I know of one boundary: The dictionary hash table. I know it will start to degrade noticeably, like most hash tables, when it’s about 75% full. I know it growth seems linear, or at least linear-bounded, slowly ticking up by about six million entries per hour. I know that it’s full capacity is 2.1 billion entries, and it’s currently at 752 million. That means we are half way to 75% full. That is a vague boundary. A lethargic death-by-brownout, rather than a splat against some unseen brick wall.
I know a brick wall, too, the partition holding the files for the mariadb instance that keeps track of URL metadata is about 37% full, at 44 Gb. That could be what blows up. MariaDB could also quite simply grind to a halt because it doesn’t get enough ram. I’ve assigned it 40 Gb. It should be enough for a while. But I really don’t know for how long.
Maybe it’s some envious plot of the operating system resource management that will ground the flight of the search engine. Right now the server OS gets 55 Gb of buffer memory. So far that keeps the disk thrashing at bay. So far.

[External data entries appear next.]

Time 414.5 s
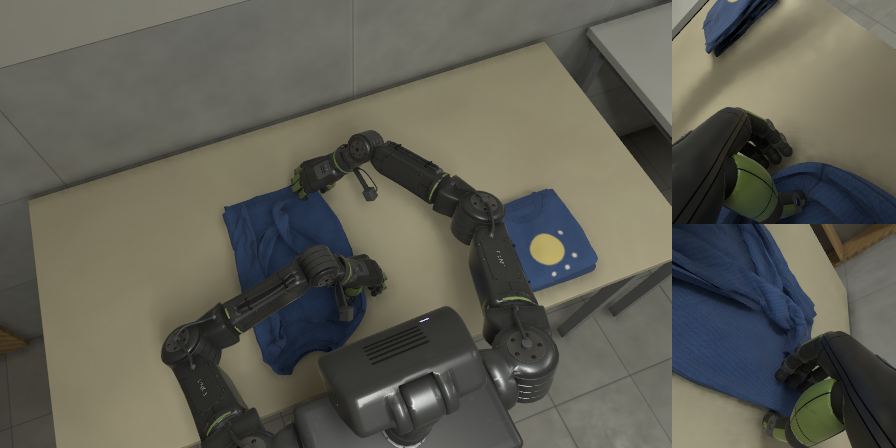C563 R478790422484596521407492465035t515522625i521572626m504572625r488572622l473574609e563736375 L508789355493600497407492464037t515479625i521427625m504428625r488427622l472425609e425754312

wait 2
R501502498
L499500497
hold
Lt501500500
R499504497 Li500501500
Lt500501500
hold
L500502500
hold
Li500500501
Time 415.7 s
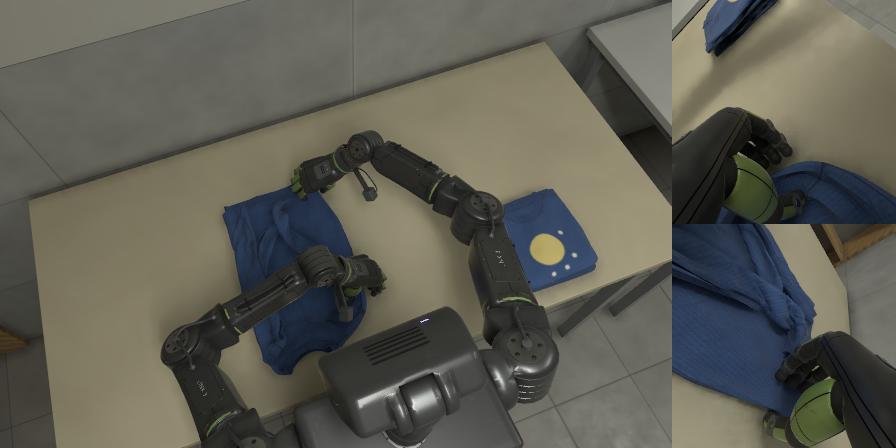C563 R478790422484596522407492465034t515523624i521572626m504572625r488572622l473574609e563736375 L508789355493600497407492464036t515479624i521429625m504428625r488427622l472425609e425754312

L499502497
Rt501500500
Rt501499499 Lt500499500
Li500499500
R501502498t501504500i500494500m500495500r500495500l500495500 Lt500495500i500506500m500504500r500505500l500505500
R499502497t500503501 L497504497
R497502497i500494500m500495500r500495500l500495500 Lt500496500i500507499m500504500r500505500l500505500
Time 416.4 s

Incidentally, searching is a tad slow now, but that’s not because it’s approaching some performance limit, but because the caches aren’t properly populated. Searching more fixes the problem. But there’s also a script I run which just goes through a dictionary making queries that brings the query time down. Looks like a DOS attack, just spamming dozens of searches per second in a loop, but it’s actually the opposite. Ironically, the worst thing for the search engine’s performance is not getting enough search queries.
Meanwhile, the search engine keeps indexing. Perhaps like a bumblebee crossing a road, blissfully unaware of the windshield hurdling its way.